Surtout, l'appelante verse aux débats la copie écran d'un échange de SMS intervenu le 4 juillet 2019 entre M. [T] [Y], co-gérant de l'EARL des Maisonnettes, et Mme [Z] [K], par lequel celle-ci propose de régler la somme de 15 000 euros en paiement des travaux litigieux, ce à quoi M. [Y] répond par la négative, en sollicitant le règlement du montant de 24 000 euros. L'explication fournie à cet échange par les intimés, à savoir qu'il s'agissait pour Mme [Z] [K] de mettre fin au harcèlement exercé par l'EARL contre sa mère, peine à convaincre, alors qu'il n'est produit strictement aucune pièce venant corroborer l'adoption par l'appelante d'une attitude harceleuse, ou même simplement insistante à l'égard de Mme [C] [K].
Il résulte au contraire de cet échange la reconnaissance par Mme [K] de la réalité tant de la commande des travaux que de leur réalisation, de sorte que la demande en paiement apparaît fondée, tant en son principe qu'en son montant, contractuellement convenu. Il n'y a pas lieu sur ce point de s'arrêter à la divergence apparente entre les montants réclamés en première instance et en appel, alors que l'EARL a à l'évidence opéré une confusion entre montant HT (20 000) et TTC (24 000).
Le jugement sera donc infirmé en ce qu'il a rejeté la demande de l'EARL des Maisonnettes, Mme [C] [K] étant condamnée à lui payer la somme de 24 000 euros, avec intérêts au taux légal à compter du 18 août 2019, date de signification de l'ordonnance portant injonction de payer.
Sur les dommages et intérêts
Le jugement déféré sera confirmé s'agissant du rejet de la demande de dommages et intérêts formée par l'EARL des Maisonnettes, faute de démonstration d'un abus commis par les consorts [K].
Il sera également confirmé s'agissant du rejet de la demande indemnitaire formée par les consorts [K], l'issue du litige suffisant à exclure le caractère abusif de la procédure diligentée par l'EARL.
Sur les autres dispositions
La décision entreprise sera infirmée s'agissant des frais irrépétibles et des dépens.

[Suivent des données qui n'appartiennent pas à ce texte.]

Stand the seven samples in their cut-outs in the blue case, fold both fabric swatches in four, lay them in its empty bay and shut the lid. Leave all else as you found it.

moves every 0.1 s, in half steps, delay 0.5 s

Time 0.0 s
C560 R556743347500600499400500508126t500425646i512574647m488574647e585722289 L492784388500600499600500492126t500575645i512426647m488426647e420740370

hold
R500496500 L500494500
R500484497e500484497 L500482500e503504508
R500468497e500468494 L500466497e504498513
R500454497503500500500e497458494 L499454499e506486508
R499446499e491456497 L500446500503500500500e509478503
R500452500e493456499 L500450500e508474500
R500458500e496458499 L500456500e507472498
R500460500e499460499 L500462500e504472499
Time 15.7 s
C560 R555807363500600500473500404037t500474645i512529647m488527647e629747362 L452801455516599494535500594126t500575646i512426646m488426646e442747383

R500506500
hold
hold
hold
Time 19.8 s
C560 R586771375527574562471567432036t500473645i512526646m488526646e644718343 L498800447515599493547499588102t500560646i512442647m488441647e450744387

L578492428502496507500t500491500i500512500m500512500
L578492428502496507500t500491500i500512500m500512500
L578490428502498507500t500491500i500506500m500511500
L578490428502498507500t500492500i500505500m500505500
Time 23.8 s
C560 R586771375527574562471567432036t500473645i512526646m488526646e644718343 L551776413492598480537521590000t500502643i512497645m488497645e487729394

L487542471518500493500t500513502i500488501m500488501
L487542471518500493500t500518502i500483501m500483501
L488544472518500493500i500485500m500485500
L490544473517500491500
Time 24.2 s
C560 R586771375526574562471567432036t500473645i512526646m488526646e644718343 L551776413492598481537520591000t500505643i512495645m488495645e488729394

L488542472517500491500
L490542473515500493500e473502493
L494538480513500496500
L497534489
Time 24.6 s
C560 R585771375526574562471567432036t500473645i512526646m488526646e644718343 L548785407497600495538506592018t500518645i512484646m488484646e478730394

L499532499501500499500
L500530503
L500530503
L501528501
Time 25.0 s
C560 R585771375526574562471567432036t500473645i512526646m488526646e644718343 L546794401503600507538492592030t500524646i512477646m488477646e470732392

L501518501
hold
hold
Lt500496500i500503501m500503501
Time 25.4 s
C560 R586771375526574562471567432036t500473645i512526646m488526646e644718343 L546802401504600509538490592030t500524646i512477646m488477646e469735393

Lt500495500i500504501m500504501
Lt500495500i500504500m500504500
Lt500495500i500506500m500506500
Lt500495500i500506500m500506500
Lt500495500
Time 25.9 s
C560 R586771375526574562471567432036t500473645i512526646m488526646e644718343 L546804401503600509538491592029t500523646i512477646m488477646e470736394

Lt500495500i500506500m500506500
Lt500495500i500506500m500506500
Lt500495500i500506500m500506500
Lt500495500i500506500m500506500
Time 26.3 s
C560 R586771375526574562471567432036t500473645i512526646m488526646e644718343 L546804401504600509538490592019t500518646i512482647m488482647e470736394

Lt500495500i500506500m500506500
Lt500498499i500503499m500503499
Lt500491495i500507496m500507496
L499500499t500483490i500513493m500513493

Les consorts [K] seront condamnés aux entiers dépens de première instance, comprenant notamment les frais de la procédure d'injonction de payer, et d'appel, ainsi qu'à payer à l'EARL des Maisonnettes la somme de 1 500 euros en application de l'article 700 du code de procédure civile.
Par ces motifs
Statuant contradictoirement, après débats en audience publique,
Confirme le jugement rendu le 9 mars 2021 par le tribunal judiciaire de Besançon en ce qu'il a reçu l'opposition à injonction de payer, et rejeté les demandes de dommages et intérêts formées respectivement par l'EARL des Maisonnettes et par les consorts [K] ;
Infirme le jugement déféré pour le surplus ;
Statuant à nouveau, et ajoutant :
Condamne Mme [C] [L], veuve [K], à payer à l'EARL des Maisonnettes la somme de 24 000 euros, avec intérêts au taux légal à compter du 18 août 2019 ;
Condamne Mme [C] [L], veuve [K], Mme [Z] [K] et M. [M] [K] aux entiers dépens de première instance, comprenant notamment les frais de la procédure d'injonction de payer, et d'appel ;
Condamne Mme [C] [L], veuve [K], Mme [Z] [K] et M. [M] [K] à payer à l'EARL des Maisonnettes la somme de 1 500 euros en application de l'article 700 du code de procédure civile.
Ledit arrêt a été signé par M. Michel Wachter, président de chambre, magistrat ayant participé au délibéré et par Mme Leila Zait, greffier.